Thysanotus ellipsoideus

Scientific classification
- Kingdom: Plantae
- Clade: Tracheophytes
- Clade: Angiosperms
- Clade: Monocots
- Order: Asparagales
- Family: Asparagaceae
- Subfamily: Lomandroideae
- Genus: Thysanotus
- Species: T. ellipsoideus
- Binomial name: Thysanotus ellipsoideus T.D.Macfarl. & C.J.French

= Thysanotus ellipsoideus =

- Genus: Thysanotus
- Species: ellipsoideus
- Authority: T.D.Macfarl. & C.J.French

Species of plant

Thysanotus ellipsoideus is a species of flowering plant in the family Asparagaceae, and is endemic to the south coast of Western Australia. It is a perennial herb with an elliptic or spindle-shaped tuber, up to four leaves with sheathing bases, up to four purple flowers with fringed petals, six stamens and a pale green or yellowish ovary.

==Description==
Thysanotus ellipsoideus is a perennial herb with a small rootstock, 5 to 18 elliptic to spindle-shaped tubers 11–30 mm long and 3–11 mm in diameter on long, thin, wiry roots. There are up to four narrowly sheathing leaves 80–250 mm long. The flowers are borne in umbels of up to four flowers, each flowering at a different time, each on a pedicel 9.5–12.5 mm long. The flowers are purple, with perianth segments 12–15.5 mm long, the sepals 2.0–2.8 mm wide, the petals elliptic about 3.8–7 mm wide with a fringe up to 3–4.5 mm long. There are six stamens, the ovary is pale green or yellowish with 9 to 11 ovules in each locule. Flowering has been recorded in December and January, and the fruit is cylindrical, enclosed in the withered perianth.

==Taxonomy==
Thysanotus ellipsoideus was first formally described in 2024 by Terry Desmond Macfarlane and Christopher J. French in the journal Nuytsia from specimens they collected near the Kau Rock Nature Reserve in 2022. The specific epithet (ellipsoideus) refers to the 'ellipsoid shape of the tubers'.

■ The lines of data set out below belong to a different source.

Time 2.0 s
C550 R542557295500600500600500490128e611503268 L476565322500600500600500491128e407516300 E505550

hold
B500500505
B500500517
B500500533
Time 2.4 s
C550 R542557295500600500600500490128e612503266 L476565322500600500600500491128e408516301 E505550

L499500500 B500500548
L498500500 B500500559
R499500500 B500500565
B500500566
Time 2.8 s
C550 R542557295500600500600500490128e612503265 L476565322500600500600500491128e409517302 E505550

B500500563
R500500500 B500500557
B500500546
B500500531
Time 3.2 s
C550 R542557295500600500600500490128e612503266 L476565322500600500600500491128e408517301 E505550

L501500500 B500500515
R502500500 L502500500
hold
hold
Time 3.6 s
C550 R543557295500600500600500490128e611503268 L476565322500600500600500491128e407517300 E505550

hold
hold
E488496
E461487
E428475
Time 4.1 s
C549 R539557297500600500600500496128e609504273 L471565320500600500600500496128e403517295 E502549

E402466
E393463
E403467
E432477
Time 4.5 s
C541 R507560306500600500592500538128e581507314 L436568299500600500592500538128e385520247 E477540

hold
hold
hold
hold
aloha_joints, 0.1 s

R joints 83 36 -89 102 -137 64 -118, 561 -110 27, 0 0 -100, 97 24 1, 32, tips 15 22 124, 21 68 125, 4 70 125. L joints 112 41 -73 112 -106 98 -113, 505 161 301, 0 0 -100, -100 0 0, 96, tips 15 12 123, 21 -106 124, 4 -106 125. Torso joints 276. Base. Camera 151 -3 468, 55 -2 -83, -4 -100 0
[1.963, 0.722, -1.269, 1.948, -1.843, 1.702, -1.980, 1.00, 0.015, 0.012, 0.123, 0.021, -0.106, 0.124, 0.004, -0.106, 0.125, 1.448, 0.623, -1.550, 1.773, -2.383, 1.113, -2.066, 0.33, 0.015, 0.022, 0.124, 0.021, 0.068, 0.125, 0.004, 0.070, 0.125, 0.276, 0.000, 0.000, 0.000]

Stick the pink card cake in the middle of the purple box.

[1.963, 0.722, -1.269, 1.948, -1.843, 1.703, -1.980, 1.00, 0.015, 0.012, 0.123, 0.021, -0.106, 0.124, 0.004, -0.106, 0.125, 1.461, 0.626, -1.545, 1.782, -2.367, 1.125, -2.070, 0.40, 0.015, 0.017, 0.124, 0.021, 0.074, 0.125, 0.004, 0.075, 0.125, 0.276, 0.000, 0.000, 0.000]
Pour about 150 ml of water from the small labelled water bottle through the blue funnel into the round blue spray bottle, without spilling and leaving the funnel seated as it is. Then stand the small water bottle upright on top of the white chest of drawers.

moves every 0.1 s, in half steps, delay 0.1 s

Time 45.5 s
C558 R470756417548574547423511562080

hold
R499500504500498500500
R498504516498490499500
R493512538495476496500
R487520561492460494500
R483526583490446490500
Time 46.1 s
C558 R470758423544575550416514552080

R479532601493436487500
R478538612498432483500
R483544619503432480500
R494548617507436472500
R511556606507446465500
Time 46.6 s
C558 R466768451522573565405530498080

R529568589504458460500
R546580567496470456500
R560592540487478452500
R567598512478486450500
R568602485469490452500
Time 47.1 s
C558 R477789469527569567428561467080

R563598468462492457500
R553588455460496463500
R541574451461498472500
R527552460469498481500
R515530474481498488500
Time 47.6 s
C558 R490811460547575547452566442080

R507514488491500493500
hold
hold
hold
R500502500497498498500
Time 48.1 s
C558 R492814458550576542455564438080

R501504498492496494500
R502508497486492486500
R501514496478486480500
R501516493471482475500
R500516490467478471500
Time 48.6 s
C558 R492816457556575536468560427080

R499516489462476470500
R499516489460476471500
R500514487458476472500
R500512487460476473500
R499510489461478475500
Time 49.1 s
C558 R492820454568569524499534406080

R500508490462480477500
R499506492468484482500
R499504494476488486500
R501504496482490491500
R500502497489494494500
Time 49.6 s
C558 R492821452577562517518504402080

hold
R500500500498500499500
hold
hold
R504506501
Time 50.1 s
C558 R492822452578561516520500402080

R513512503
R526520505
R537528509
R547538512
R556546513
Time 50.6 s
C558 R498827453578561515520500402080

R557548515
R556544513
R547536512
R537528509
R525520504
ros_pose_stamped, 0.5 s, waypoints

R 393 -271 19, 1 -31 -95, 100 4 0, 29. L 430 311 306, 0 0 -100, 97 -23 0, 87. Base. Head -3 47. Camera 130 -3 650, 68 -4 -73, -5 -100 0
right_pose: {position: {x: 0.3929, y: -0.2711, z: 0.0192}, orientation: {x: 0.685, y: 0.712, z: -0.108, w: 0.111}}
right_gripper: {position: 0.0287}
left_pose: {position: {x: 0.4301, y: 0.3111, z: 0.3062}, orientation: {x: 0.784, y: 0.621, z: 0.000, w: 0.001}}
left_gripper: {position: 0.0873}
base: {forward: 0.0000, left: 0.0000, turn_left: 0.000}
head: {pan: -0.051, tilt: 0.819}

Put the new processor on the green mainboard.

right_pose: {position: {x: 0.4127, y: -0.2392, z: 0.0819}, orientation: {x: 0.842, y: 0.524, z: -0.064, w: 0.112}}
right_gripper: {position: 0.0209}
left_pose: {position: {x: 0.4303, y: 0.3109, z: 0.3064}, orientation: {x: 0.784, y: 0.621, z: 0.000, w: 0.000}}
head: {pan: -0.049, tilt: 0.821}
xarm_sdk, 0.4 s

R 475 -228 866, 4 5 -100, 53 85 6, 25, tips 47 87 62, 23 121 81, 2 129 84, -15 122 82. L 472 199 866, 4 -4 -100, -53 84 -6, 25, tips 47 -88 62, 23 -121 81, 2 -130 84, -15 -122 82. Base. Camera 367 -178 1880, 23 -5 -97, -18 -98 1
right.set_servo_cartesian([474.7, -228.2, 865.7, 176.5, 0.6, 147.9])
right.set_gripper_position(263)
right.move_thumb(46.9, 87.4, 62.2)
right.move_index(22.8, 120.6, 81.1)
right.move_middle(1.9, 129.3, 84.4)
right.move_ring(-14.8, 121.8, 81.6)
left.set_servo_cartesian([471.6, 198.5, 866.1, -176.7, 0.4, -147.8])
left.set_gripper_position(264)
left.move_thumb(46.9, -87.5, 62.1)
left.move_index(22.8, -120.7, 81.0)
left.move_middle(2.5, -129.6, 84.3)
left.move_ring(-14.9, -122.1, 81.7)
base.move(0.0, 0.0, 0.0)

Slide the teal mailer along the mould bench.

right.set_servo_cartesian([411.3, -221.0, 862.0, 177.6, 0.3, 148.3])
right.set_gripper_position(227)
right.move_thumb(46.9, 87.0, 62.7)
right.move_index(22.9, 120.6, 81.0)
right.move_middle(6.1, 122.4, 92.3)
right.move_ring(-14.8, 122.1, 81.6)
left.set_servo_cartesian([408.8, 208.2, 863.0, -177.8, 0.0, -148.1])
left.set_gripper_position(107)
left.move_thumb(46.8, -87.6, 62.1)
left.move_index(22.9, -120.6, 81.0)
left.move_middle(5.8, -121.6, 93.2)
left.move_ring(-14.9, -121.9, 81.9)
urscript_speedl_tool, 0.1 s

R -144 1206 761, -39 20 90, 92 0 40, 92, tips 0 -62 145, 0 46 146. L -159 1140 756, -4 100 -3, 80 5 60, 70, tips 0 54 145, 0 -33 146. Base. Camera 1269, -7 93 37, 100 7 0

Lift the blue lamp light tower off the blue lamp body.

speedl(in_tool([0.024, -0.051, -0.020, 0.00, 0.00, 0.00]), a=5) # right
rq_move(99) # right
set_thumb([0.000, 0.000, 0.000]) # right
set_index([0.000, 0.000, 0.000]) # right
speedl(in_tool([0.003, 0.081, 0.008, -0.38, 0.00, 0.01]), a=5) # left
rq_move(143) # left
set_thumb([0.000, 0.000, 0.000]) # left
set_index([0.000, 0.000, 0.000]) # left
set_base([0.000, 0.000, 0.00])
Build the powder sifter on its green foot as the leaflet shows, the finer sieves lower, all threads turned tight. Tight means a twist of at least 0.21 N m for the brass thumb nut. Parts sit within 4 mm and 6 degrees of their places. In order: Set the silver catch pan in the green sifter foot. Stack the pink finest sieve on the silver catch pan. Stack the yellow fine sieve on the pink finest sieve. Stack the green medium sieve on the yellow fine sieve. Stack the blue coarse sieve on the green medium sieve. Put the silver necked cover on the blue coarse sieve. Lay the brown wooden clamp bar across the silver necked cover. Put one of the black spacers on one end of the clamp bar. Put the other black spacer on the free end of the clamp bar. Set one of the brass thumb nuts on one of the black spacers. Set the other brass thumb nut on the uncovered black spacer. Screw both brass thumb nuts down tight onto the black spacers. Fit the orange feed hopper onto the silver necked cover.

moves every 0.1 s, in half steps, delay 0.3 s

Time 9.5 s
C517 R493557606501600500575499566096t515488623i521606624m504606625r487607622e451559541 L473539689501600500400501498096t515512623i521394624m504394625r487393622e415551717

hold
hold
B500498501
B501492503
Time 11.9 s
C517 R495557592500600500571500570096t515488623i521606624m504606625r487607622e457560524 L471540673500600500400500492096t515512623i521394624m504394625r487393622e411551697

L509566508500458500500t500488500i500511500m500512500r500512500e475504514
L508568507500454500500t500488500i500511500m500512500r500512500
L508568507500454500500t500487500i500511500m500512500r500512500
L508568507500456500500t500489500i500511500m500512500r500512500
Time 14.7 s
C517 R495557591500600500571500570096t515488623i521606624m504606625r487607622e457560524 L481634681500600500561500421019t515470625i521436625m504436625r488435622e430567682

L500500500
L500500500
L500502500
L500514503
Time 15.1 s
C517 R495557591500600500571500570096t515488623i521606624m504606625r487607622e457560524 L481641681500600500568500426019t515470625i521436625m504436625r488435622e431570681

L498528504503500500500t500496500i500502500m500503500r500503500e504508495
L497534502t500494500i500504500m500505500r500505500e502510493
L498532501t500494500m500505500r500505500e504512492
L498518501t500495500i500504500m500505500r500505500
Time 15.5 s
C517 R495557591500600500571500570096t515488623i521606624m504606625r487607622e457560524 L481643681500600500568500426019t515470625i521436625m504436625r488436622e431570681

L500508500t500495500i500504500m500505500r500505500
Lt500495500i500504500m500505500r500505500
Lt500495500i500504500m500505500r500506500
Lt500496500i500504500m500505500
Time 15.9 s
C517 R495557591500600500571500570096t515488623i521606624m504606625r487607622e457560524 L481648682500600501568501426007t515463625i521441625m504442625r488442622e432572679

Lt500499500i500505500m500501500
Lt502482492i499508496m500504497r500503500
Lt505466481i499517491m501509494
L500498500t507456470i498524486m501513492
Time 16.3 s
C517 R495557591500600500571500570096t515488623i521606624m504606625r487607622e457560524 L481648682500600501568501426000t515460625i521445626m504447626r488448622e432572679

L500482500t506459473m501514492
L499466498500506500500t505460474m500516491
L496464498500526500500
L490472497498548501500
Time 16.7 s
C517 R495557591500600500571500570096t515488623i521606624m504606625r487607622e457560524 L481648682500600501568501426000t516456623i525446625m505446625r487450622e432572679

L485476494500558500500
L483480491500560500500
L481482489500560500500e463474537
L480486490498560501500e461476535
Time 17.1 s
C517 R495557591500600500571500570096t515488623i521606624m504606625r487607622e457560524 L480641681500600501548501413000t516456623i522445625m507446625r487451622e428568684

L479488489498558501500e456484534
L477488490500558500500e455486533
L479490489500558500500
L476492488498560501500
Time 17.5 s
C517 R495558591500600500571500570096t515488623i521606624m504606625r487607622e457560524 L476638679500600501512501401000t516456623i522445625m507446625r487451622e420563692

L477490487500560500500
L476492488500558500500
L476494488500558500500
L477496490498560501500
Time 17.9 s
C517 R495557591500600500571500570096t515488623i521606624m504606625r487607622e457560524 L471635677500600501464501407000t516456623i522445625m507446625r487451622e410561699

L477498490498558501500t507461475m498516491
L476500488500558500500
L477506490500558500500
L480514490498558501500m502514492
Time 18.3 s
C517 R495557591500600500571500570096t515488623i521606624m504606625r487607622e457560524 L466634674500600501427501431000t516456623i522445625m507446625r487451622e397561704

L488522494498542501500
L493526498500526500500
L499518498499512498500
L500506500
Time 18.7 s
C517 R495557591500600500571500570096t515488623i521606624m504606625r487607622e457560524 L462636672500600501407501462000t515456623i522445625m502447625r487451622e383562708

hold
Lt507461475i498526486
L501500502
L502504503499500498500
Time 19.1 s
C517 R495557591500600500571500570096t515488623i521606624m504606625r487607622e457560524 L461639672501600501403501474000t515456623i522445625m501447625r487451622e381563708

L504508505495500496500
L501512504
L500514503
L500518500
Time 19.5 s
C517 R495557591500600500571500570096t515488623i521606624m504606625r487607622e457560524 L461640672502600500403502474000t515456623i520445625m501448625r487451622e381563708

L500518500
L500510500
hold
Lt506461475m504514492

==Distribution and habitat==
This species grows in sand to sandy clay soils in low woodland and low heathland from the Lort River to Mount Ragged in the Esperance Plains and Mallee bioregions of southern Western Australia.

==Conservation status==
Thysanotus ellipsoideus is listed as "not threatened" by the Government of Western Australia Department of Biodiversity, Conservation and Attractions.